Diperkirakan akan terjadi kenaikan harga bahan pokok termasuk komoditas pertanian di semua daerah pada pertengahan Januari 2013. Kenaikan harga ini terjadi merata di tingkat pengecer sehingga beban ekonomi rakyat kian berat.
Berdasarkan pantauan di sejumlah pasar tradisional, selain harga beras, kini harga telur ayam ras, cabai merah, dan ikan laut terus melonjak. Di pasar tradisional Kota Yogyakarta, telur ayam dijual dengan harga Rp 17.800 hingga Rp 18.000 per kilogram. Harga ini mengalami kenaikan sekitar Rp 1.500 jika dibandingkan dengan akhir Desember 2012.
“Harga telur ayam terus naik sedikit demi sedikit. Harga di pengecer bisa lebih mahal lagi,” kata seorang pedagang bahan kebutuhan pokok di Pasar Beringharjo, Heni Purwanti, di Yogyakarta, Senin (14/1).
Dia mengaku, harga bahan kebutuhan pokok lain seperti beras dan gula pasir cenderung naik sedikit. Saat ini dijual Rp 9.000 hingga Rp 10.500 per kilogram untuk beras medium dan premium.
Bahkan, sejumlah pedagang telur ayam di Pasar Induk Kolpajung, Pamekasan, mengatakan, harga telur melejit hingga Rp 20.000 per kilogram. Para pedagang juga mengeluhkan pasokan telur ayam berkurang dalam sepekan ini. Menurut pedagang telur ayam, Fatur, permintaan tetap banyak meski pasok telur berkurang. Pada pekan lalu, harga telur masih bertahan Rp 16.000-Rp 17.000 per kilogram. Selama cuaca buruk, harga telur naik menjadi Rp 20.000 per kilogram.
Di tempat terpisah, selain telur, harga cabai di Pasar Wage, Purwokerto, Kabupaten Banyumas, Jawa Tengah, melonjak akibat kurangnya pasok dari petani. Harga cabai rawit merah yang sebelumnya hanya Rp 20.000 per kilogram, saat ini naik menjadi Rp 30.000 per kilogram. Demikian pula dengan cabai merah besar, yang sebelumnya hanya Rp 6.000, naik menjadi Rp 10.000 per kilogram.
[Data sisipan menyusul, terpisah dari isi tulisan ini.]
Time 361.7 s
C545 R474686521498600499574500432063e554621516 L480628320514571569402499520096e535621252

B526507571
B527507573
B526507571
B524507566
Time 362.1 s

Seorang pedagang di pasar tersebut, Endang (43), mengatakan, kenaikan harga cabai itu disebabkan berkurangnya pasokan dari petani di sentra-sentra tanaman sayuran. Menurut dia, petani lebih memilih menanam sayuran selain cabai karena dinilai lebih tahan terhadap kondisi cuaca yang sering hujan.
“Ini biasa terjadi, setiap kali musim hujan petani enggan menanam cabai karena produksinya akan terganggu sehingga mereka memilih tanam sayuran. Akibatnya, pasokan cabai berkurang dan harganya melonjak,” tuturnya.
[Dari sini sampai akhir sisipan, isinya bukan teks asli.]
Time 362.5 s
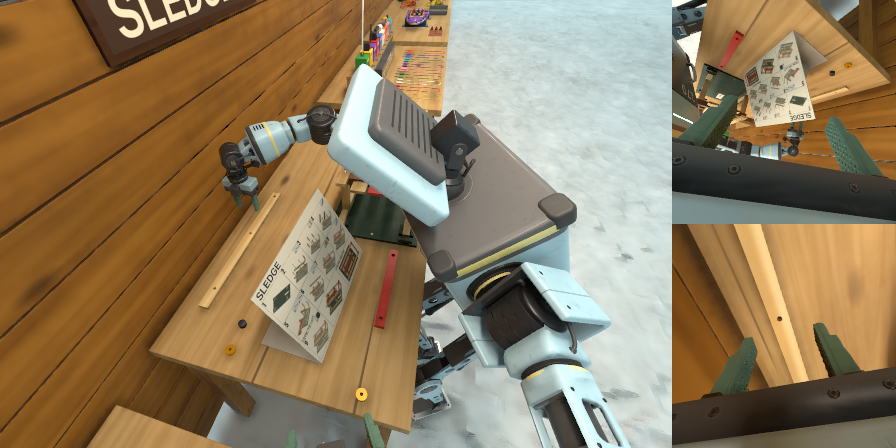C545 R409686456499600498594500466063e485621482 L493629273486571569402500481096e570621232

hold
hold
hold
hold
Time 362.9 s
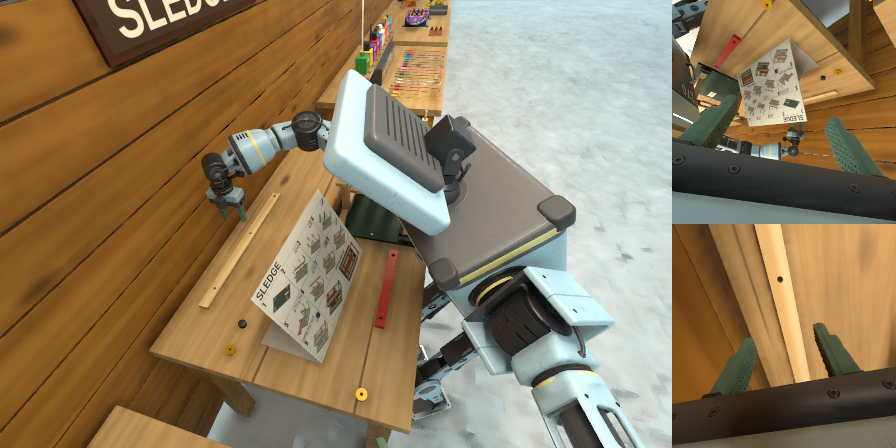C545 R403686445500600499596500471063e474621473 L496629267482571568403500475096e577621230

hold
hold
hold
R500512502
Hal itu dibenarkan salah seorang petani di sentra tanaman sayuran, Desa Serang, Kecamatan Karangreja, Purbalingga, Sugito. Dia mengaku lebih memilih menanam sayuran karena sangat berisiko jika menanam cabai. “Menanam cabai saat musim hujan sangat berisiko sehingga harga cabai di pasaran melonjak akibat kurangnya pasokan,” tuturnya.
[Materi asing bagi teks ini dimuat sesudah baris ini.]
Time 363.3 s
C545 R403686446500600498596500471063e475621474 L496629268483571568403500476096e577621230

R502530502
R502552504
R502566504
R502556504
Selain cabai, menurut dia, beberapa jenis sayuran juga mengalami kenaikan harga, seperti tomat naik dari Rp 3.000 per kilogram menjadi Rp 5.000 per kilogram.
Terkait kondisi itu, guru besar Institut Pertanian Bogor (IPB) Bungaran Saragih mengatakan, berbagai pemicu kenaikan harga dan penurunan produksi seperti cuaca ekstrem maupun kendala distribusi selalu menjadi alasan bagi pemerintah. Padahal, permasalahan itu semestinya bisa diantisipasi pemerintah karena kendala itu bukan pertama kali terjadi pada siklus harga dan produksi pangan nasional.
Namun, lonjakan harga yang terjadi secara musiman itu selama ini hanya diantisipasi oleh pemerintah dengan cara instan (jangka pendek). Akibatnya, para spekulan leluasa memainkan harga saat pasok bahan kebutuhan masyarakat berkurang karena pemerintah tidak memegang kendali atas stok bahan pangan dan komoditas lainnya jika terjadi kelangkaan atau kekurangan di pasaran.
Oleh karena itu, kata dia, penyelesaian produksi pangan harus dilakukan dengan rencana jangka panjang. Apalagi masih banyak perbaikan di sektor pertanian, yakni perbaikan terhadap lahan pertanian nasional serta penyebaran benih unggul yang meningkatkan produksi dan tahan terhadap cuaca.